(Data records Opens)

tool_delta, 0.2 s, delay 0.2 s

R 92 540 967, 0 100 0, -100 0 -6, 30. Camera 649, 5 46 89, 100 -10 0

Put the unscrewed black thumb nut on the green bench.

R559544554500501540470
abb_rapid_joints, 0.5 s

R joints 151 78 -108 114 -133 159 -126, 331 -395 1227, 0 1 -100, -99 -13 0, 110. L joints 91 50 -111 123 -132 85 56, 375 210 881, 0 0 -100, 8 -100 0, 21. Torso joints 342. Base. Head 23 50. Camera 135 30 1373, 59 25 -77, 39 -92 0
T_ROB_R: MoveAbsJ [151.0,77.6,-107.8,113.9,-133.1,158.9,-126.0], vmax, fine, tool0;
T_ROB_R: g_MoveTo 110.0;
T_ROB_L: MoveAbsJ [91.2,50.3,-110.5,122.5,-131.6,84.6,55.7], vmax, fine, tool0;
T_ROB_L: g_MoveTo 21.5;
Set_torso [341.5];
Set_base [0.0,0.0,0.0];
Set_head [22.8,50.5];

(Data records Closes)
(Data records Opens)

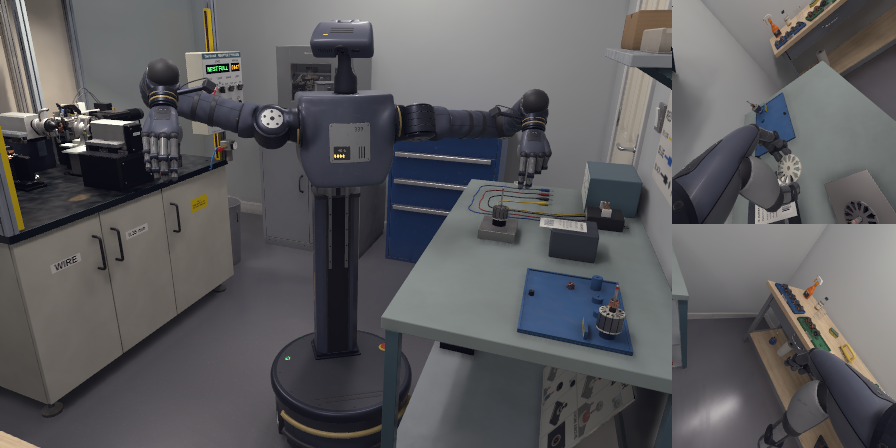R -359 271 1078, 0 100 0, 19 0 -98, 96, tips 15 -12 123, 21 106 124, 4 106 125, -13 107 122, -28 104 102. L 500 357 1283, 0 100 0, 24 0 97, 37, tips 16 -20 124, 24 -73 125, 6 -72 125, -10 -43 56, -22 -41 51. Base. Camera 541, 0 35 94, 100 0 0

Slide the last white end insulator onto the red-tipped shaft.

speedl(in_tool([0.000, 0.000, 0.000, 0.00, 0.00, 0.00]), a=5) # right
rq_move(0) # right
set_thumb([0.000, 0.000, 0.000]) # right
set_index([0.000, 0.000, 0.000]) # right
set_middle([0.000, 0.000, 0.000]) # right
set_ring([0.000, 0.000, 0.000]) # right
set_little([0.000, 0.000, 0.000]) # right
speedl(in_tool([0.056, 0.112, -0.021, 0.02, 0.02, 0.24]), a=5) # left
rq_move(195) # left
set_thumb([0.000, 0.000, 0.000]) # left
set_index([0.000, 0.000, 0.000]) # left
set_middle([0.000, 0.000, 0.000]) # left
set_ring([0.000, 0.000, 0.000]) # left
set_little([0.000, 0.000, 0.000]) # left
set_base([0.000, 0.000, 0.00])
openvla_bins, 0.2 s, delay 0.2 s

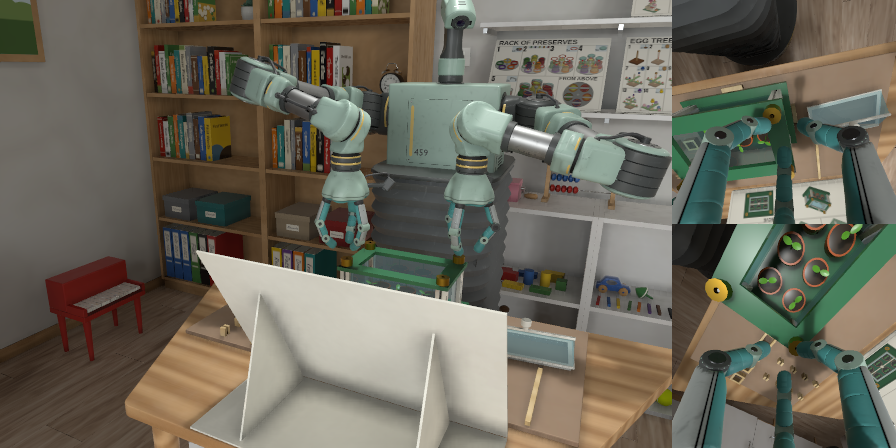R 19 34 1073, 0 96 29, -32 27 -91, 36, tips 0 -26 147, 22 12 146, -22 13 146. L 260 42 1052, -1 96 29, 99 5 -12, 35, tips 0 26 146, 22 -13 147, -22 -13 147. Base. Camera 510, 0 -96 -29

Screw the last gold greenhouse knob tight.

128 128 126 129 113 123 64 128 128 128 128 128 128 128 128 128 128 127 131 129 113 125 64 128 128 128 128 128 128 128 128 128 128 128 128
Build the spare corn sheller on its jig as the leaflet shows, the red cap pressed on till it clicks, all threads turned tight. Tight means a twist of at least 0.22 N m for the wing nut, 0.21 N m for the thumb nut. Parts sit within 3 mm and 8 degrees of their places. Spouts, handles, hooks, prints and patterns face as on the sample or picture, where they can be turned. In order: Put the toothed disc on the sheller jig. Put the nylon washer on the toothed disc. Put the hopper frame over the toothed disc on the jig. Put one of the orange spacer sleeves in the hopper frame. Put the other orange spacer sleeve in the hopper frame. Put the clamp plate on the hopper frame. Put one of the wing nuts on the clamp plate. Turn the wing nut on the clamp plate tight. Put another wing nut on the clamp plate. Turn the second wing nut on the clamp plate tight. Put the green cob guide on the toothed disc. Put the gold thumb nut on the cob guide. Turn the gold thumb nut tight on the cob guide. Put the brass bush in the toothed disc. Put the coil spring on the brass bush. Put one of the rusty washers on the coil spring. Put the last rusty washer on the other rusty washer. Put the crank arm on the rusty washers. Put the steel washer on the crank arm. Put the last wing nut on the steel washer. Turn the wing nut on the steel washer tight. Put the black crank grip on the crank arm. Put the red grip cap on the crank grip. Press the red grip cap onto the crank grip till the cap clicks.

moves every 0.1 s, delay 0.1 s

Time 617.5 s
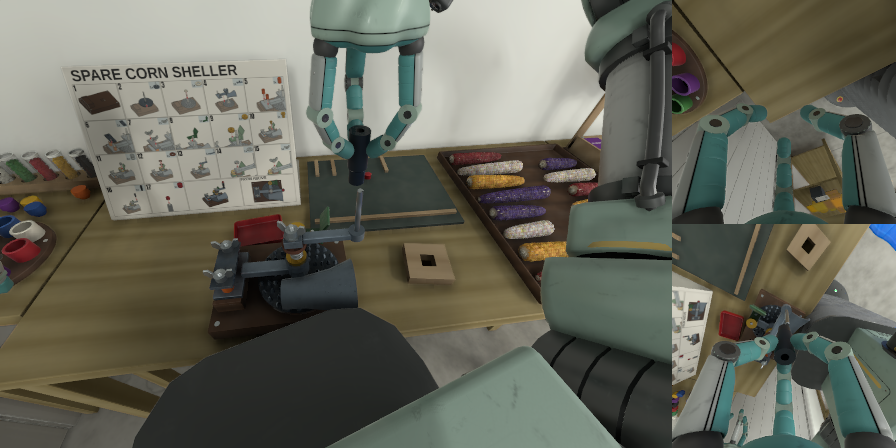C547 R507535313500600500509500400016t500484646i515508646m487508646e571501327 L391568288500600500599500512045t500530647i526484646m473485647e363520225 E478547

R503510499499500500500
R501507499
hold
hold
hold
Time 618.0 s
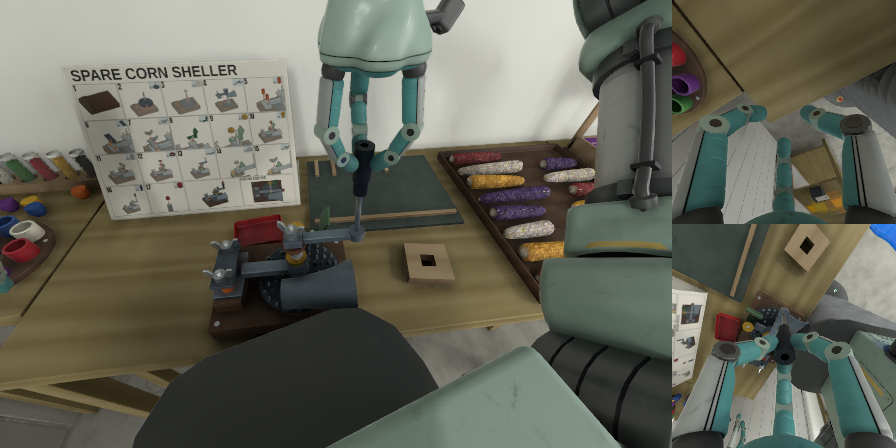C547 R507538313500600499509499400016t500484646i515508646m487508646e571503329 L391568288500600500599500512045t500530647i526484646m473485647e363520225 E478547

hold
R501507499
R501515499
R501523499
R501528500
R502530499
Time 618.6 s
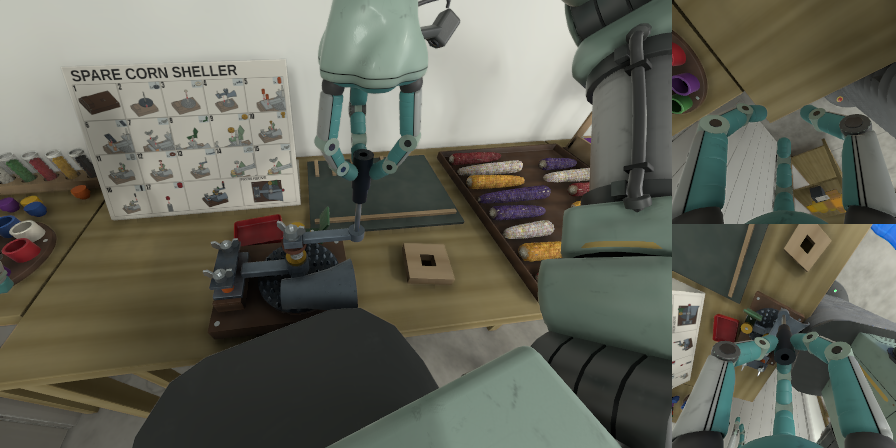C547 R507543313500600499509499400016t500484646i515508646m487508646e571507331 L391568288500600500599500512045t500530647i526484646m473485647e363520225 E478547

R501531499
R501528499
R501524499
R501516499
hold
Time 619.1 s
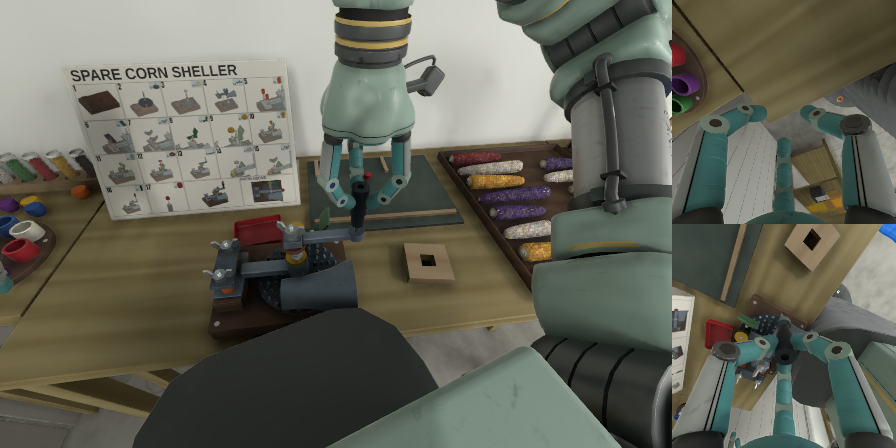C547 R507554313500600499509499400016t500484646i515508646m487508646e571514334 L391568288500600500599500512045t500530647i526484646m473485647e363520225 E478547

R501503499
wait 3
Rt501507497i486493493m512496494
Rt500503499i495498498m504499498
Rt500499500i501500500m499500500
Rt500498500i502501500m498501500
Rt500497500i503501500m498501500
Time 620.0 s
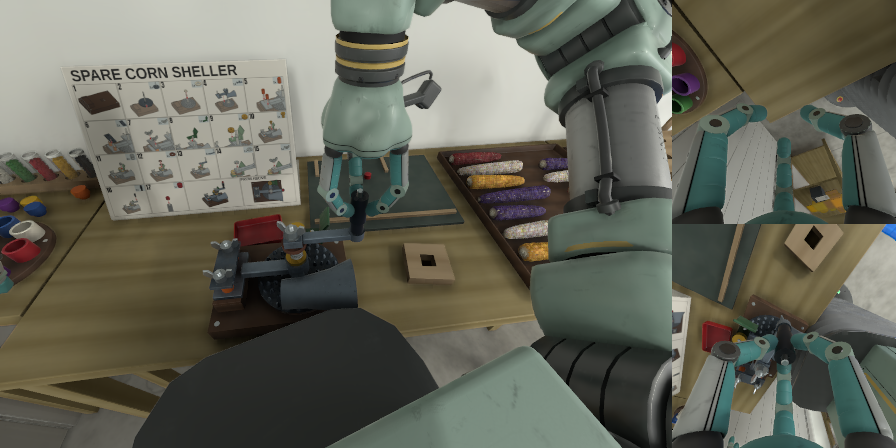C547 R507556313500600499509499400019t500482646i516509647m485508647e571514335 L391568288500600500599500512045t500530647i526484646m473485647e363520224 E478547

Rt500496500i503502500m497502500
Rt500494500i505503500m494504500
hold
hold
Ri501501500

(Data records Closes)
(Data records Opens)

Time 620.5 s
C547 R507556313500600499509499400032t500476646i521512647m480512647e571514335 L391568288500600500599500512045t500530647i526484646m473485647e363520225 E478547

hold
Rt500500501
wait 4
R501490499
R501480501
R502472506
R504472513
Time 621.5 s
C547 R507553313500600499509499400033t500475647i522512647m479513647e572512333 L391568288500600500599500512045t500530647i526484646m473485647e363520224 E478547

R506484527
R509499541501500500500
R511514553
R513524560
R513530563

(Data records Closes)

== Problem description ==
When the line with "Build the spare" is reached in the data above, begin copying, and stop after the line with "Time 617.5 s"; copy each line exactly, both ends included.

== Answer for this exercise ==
Build the spare corn sheller on its jig as the leaflet shows, the red cap pressed on till it clicks, all threads turned tight. Tight means a twist of at least 0.22 N m for the wing nut, 0.21 N m for the thumb nut. Parts sit within 3 mm and 8 degrees of their places. Spouts, handles, hooks, prints and patterns face as on the sample or picture, where they can be turned. In order: Put the toothed disc on the sheller jig. Put the nylon washer on the toothed disc. Put the hopper frame over the toothed disc on the jig. Put one of the orange spacer sleeves in the hopper frame. Put the other orange spacer sleeve in the hopper frame. Put the clamp plate on the hopper frame. Put one of the wing nuts on the clamp plate. Turn the wing nut on the clamp plate tight. Put another wing nut on the clamp plate. Turn the second wing nut on the clamp plate tight. Put the green cob guide on the toothed disc. Put the gold thumb nut on the cob guide. Turn the gold thumb nut tight on the cob guide. Put the brass bush in the toothed disc. Put the coil spring on the brass bush. Put one of the rusty washers on the coil spring. Put the last rusty washer on the other rusty washer. Put the crank arm on the rusty washers. Put the steel washer on the crank arm. Put the last wing nut on the steel washer. Turn the wing nut on the steel washer tight. Put the black crank grip on the crank arm. Put the red grip cap on the crank grip. Press the red grip cap onto the crank grip till the cap clicks.

moves every 0.1 s, delay 0.1 s

Time 617.5 s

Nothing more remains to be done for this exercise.